Large and Acute Decrease in Arterial Blood Pressure
If glomerulotubular (GT) balance (see p. 763) were perfect, decreasing the GFR would cause Na+ excretion to fall linearly (Fig. 40-5, blue line). However, acutely lowering GFR by partial clamping of the aorta causes a steep, nonlinear decrease in urinary Na+ excretion (see Fig. 40-5, red curve). When GFR falls sufficiently, the kidneys excrete only traces of Na+ in a small volume of urine. This response primarily reflects the transport of the classical distal tubule (see p. 765), which continues to reabsorb Na+ at a high rate despite the decreased Na+ delivery.
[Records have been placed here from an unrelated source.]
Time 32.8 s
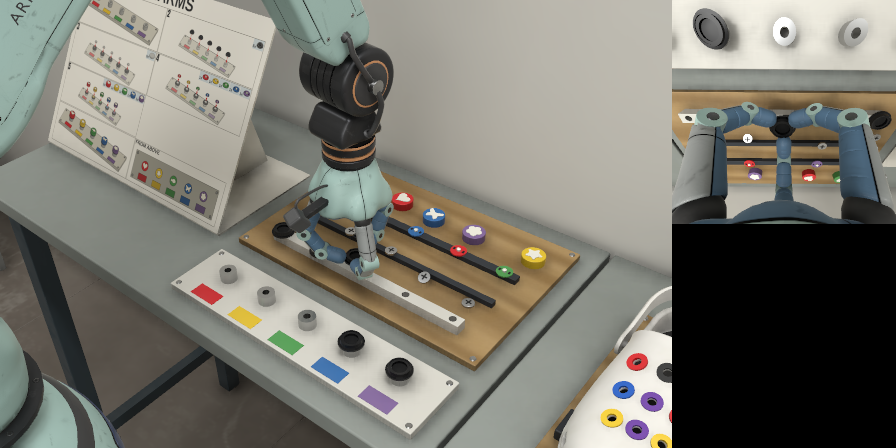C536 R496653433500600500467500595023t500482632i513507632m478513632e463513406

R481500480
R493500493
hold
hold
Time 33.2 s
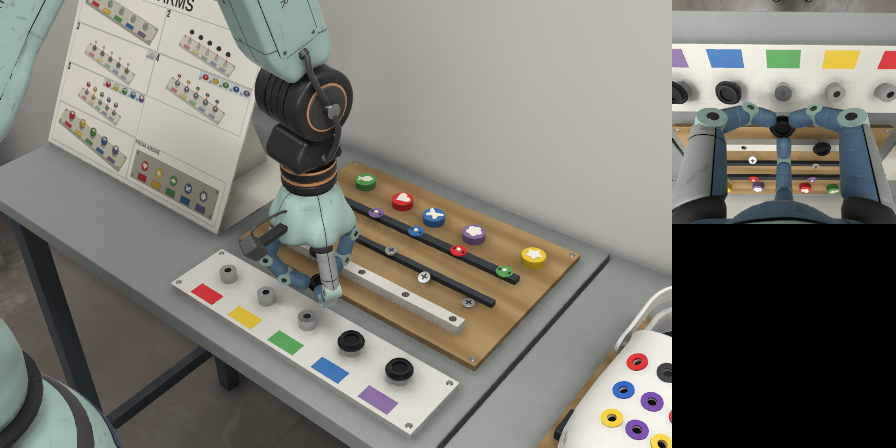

FIGURE 40-5 Effect of changes in GFR on urinary Na+ excretion. The blue line represents ideal glomerulotubular (GT) balance. The red curve summarizes data from dogs. The investigators reduced GFR by inflating a balloon in the aorta, above the level of the renal arteries. They increased GFR by compressing the carotid arteries and thus increased blood pressure. (Data from Thompson DD, Pitts RF: Effects of alterations of renal arterial pressure on sodium and water excretion. Am J Physiol 168:490–499, 1952.)
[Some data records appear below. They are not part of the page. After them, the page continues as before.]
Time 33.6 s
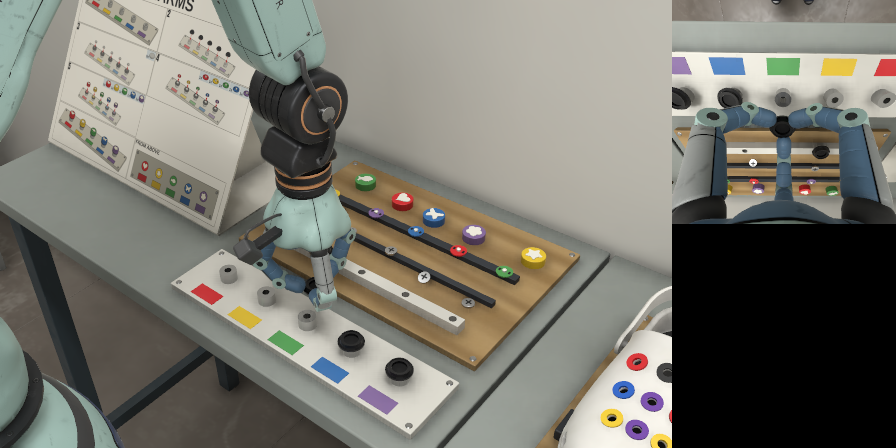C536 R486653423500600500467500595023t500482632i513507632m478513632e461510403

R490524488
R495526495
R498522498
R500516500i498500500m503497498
Large Increase in Arterial Pressure
In some cases, an increased effective circulating volume is accompanied by an increase in arterial pressure. Examples include primary hyperaldosteronism and Liddle disease N23-14, states of abnormally high distal Na+ reabsorption. The excess Na+ reabsorption leads to high blood pressure and compensatory pressure-induced natriuresis. One reason for this pressure diuresis is that hypertension increases GFR, increasing the filtered load of Na+, which by itself would increase urinary Na+ excretion (see Fig. 40-5, blue line). However, at least four other mechanisms contribute to the natriuresis (see Fig. 40-5, red curve). First, the increased effective circulating volume inhibits the renin-angiotensin-aldosterone axis and thus reduces Na+ reabsorption (see pp. 765–766). Second, the high blood pressure augments blood flow in the vasa recta, thereby washing out medullary solutes and reducing interstitial hypertonicity in the medulla (see pp. 813–815) and ultimately reducing passive Na+ reabsorption in the thin ascending limb (see p. 811). Third, an increase in arterial pressure leads, by an unknown mechanism, to prompt reduction in the number of apical Na-H exchangers in the proximal tubule. Normalizing the blood pressure rapidly reverses this effect. Finally, hypertension leads to increased pressure in the peritubular capillaries, thereby reducing proximal-tubule reabsorption (physical factors; see p. 763).